In one example, the original title “China excels at the Paralympics, but its citizens with disabilities fight for more opportunities” translated as “China excels at the Paralympics, but its citizens with disabilities still struggle to get into the Games Paralympics”.
Attacks on Asian-American Journalists Outside of China
CPJ’s attack on NPR journalist College Daily It also represents a growing trend in Chinese propaganda targeting reporters of East Asian descent whose independent reporting is perceived by the authorities as a betrayal of their roots and homeland.
Sophie Beach details:
“Chinese journalists are called ‘racial traitors’ if they report anything less than flattering about China.
The worst attacks seem to be against women of Chinese descent, because nationalism always has a strong misogynistic tide.”
But in CPJ’s view, the narrative by Chinese-born journalists that the media and Western governments serve as political tools to defeat China may have “sinister uses” that could discredit their work as well as raise fears that they could face legal prosecution in the future. country.
The organization’s survey cites a case that occurred in December 2021 as an example.
State propaganda tabloid Global TimesHe described the Chinese-born visual investigative reporter Muyi Xiao, an offshoot of the state-run newspaper The People’s Daily.

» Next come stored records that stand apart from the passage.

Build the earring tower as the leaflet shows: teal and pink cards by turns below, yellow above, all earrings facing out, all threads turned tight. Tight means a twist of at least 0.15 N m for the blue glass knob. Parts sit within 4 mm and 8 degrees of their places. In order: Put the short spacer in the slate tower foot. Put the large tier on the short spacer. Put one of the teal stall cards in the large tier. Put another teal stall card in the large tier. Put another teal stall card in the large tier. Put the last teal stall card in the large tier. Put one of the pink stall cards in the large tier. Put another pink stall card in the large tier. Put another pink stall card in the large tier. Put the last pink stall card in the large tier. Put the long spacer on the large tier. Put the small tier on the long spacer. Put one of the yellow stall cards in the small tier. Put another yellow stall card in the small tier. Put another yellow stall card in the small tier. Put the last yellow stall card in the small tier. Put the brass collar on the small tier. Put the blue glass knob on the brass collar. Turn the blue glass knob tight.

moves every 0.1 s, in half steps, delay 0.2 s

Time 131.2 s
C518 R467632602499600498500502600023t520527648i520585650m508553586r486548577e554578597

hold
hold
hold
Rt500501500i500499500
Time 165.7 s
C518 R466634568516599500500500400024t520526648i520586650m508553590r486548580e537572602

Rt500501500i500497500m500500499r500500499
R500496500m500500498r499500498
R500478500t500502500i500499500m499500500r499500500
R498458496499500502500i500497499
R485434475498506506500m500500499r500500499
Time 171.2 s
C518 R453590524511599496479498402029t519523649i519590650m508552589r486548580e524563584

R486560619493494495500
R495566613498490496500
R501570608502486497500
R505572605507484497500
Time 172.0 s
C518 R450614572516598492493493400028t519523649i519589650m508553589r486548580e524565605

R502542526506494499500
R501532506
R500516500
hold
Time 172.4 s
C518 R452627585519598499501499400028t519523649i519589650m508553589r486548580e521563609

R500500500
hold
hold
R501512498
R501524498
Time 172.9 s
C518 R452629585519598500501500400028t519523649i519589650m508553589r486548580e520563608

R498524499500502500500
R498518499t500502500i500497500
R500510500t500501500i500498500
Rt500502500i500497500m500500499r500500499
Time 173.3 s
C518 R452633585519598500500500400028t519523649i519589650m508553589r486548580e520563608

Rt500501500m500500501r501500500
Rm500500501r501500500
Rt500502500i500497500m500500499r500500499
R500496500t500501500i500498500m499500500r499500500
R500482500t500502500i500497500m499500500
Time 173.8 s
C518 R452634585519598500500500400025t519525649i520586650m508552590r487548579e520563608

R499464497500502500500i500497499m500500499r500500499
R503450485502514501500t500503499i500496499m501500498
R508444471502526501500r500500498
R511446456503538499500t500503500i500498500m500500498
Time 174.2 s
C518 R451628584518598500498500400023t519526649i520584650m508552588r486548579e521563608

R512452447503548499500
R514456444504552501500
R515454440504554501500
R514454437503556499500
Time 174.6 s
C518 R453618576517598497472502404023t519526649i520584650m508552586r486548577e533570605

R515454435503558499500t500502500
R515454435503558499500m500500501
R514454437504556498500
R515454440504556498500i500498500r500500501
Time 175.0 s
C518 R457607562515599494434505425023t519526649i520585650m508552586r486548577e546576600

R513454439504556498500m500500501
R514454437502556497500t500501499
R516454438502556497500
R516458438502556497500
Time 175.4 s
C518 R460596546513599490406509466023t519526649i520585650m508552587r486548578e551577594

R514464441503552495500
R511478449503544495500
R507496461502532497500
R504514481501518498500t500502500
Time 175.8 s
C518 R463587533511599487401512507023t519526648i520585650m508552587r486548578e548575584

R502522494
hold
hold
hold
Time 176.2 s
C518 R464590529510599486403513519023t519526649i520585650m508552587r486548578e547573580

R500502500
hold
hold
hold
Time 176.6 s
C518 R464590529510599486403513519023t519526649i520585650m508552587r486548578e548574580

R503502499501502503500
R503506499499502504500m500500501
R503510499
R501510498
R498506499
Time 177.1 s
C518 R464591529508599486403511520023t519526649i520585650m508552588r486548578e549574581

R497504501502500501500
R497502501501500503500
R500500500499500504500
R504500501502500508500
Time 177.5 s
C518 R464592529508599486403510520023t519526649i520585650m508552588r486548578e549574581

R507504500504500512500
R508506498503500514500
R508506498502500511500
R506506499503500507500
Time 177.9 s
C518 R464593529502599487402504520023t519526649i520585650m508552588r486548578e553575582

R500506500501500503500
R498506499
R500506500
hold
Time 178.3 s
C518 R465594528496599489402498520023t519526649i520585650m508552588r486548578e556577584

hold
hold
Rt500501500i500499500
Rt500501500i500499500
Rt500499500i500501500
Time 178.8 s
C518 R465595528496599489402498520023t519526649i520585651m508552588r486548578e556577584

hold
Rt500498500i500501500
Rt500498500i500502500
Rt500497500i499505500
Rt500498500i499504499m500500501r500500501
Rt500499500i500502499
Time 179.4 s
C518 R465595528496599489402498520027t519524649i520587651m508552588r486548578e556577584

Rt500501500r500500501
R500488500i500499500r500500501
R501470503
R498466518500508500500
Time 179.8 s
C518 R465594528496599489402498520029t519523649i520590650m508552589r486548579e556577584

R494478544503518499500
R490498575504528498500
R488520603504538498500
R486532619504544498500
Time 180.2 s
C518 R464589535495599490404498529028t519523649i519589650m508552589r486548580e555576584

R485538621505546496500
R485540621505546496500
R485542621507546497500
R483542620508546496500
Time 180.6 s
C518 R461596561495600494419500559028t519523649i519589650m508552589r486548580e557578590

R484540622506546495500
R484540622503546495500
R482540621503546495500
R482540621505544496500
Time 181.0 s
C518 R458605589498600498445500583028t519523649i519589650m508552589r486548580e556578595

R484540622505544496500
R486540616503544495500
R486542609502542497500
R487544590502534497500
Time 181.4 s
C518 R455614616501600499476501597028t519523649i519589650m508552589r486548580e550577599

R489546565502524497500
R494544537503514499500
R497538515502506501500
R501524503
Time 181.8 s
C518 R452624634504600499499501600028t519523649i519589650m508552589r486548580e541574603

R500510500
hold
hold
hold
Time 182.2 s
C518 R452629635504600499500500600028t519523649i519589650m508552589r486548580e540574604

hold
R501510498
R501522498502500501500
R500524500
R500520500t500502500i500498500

New York Times, As an example of a professional using the Western media to “ambush his friends and his homeland from behind”.
The article stated that Xiao’s curriculum includes working with the Magnum Foundation, ChinaFile, and other groups. The newspaper described some of these NGO organizations as “anti-Chinese” and accused Xiao of “lying to his heart” or “acting like a convert” in his dealings with them.
“By associating Xiao with foreign NGOs, the state may be laying the groundwork for filing the Overseas Non-Governmental Organizations Activities Management Act, which prohibits Chinese citizens from ‘engaging in temporary activities in mainland China’ and ‘acting as intermediaries’ to foreign NGOs.
Those found guilty of stealing, secretly collecting, buying or illegally giving away state secrets may face five to 10 years in prison.”
We Olympic Games inside Beijing Winter 2022, office boss from the Washington Postt Chinese, US-born Taiwanese Lily Kuo has received a lot of backlash on Twitter. A story about the mocking mascot Bing Dwen Dwen, who had to return Your tweets are temporarily private.
However, the journalist reported that the attacks continued via e-mail. One of the messages calls him ugly, stupid, says his shit-filled head needs to be destroyed and ends with “go to hell”.
To stop what seems like a never-ending steam of abuse after a Bing Dwen Dwen story, I blocked a bunch of accounts and protected my tweets today. Now they email me their insults! This really made me laugh. pic.twitter.com/YJWbkQsN0n
– Lily Kuo (@lilkuo) February 11, 2022
Reporters who are not Chinese citizens face less risk, but are not immune to Chinese pressures.
CPJ recalled the case of the BBC’s Beijing correspondent, John Sudworth. In March 2021, he left China, where he had been for nine years, due to threats of surveillance, obstruction, intimidation and legal action against him and his staff.
Sudworth became the target of online propaganda campaigns after reporting on the origins of Covid-19, re-education camps and forced labor in Xinjiang’s cotton industry.
At a news conference after Sudworth left the country last year, State Department spokesperson Hua Chunying told foreign reporters: “There is a price to be paid for those who spread rumors and defamation.”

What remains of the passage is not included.